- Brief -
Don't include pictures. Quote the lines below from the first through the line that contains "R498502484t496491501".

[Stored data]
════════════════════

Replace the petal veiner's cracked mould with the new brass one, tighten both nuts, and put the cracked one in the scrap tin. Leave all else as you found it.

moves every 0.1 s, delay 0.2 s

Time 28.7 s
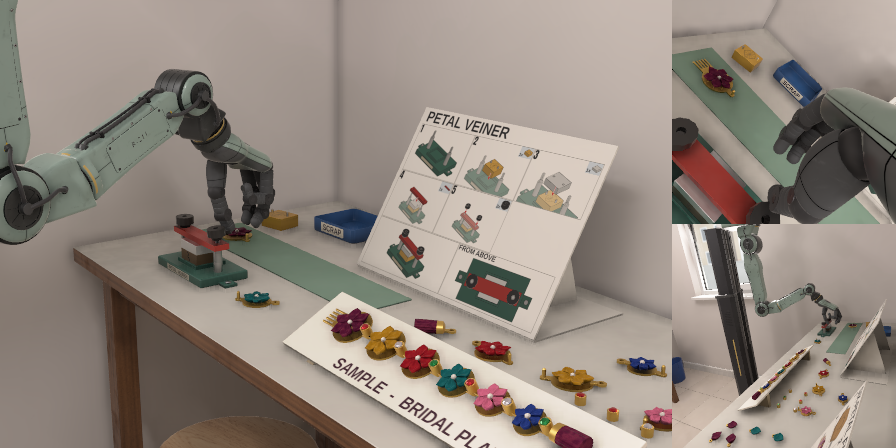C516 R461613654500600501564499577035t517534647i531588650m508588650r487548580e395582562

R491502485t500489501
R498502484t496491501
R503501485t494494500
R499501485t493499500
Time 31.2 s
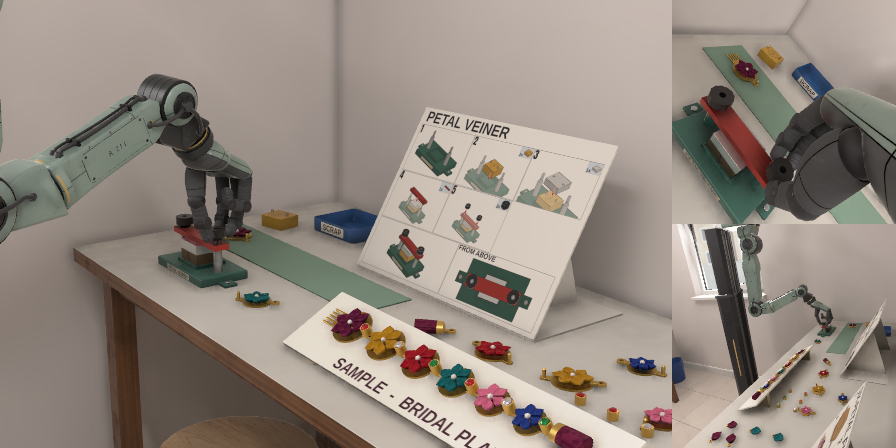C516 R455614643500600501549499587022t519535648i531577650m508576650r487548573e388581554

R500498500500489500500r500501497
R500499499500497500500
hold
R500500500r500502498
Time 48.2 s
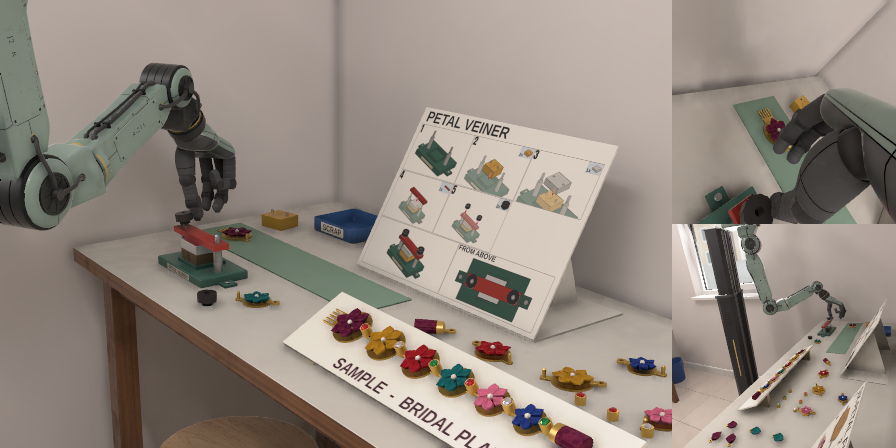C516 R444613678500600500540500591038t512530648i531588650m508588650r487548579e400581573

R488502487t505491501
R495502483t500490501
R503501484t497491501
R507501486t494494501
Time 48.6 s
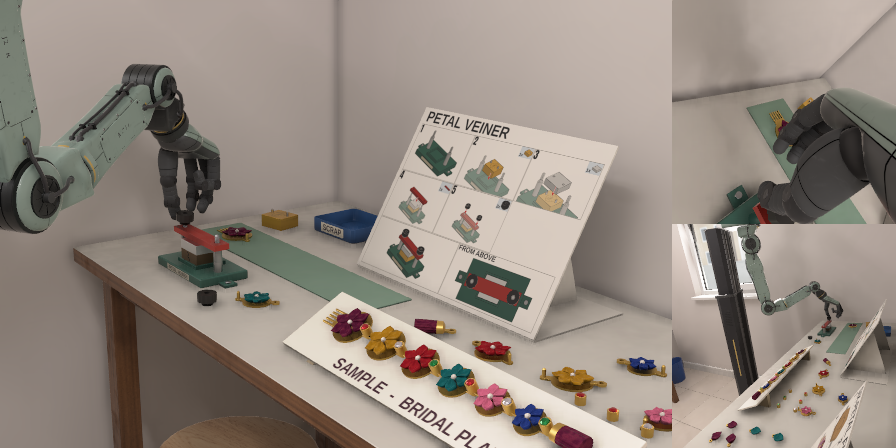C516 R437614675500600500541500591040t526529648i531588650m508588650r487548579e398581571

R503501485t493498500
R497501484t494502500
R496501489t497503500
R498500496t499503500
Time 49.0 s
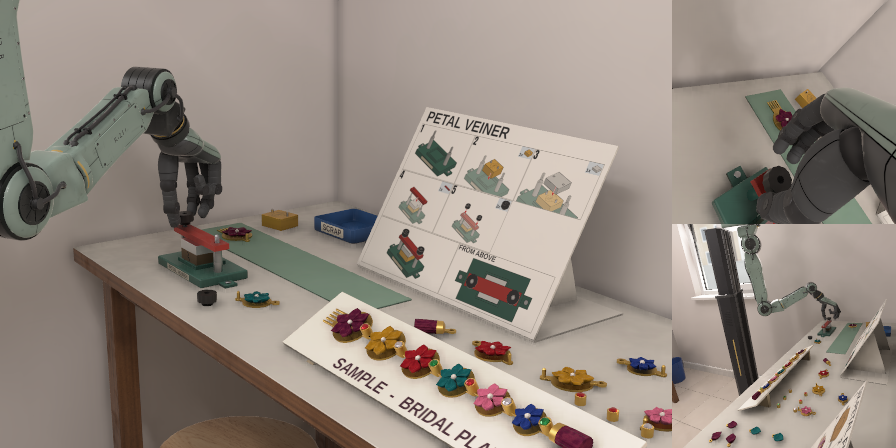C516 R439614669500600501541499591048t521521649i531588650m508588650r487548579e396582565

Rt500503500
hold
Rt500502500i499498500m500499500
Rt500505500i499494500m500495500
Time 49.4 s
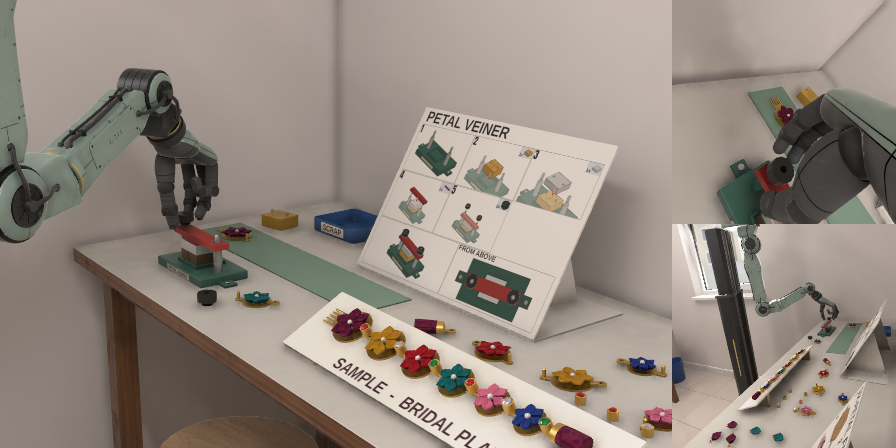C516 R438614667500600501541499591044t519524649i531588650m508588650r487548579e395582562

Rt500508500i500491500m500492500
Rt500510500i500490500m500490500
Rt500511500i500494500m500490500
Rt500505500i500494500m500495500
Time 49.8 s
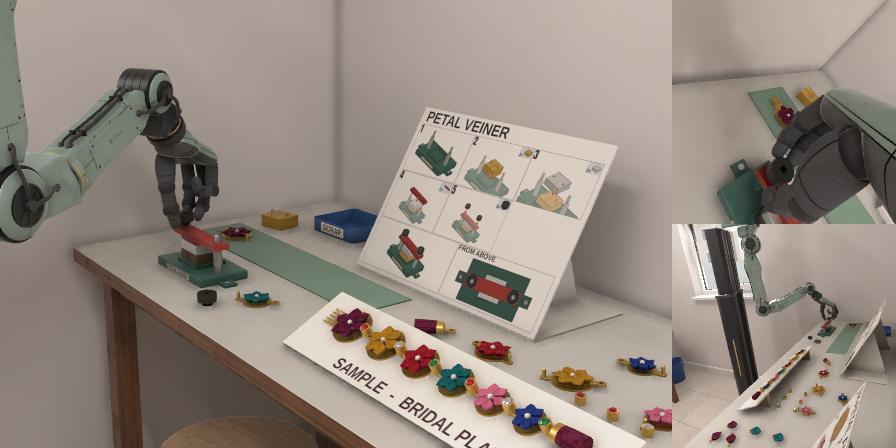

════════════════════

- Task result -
Replace the petal veiner's cracked mould with the new brass one, tighten both nuts, and put the cracked one in the scrap tin. Leave all else as you found it.

moves every 0.1 s, delay 0.2 s

Time 28.7 s
C516 R461613654500600501564499577035t517534647i531588650m508588650r487548580e395582562

R491502485t500489501
R498502484t496491501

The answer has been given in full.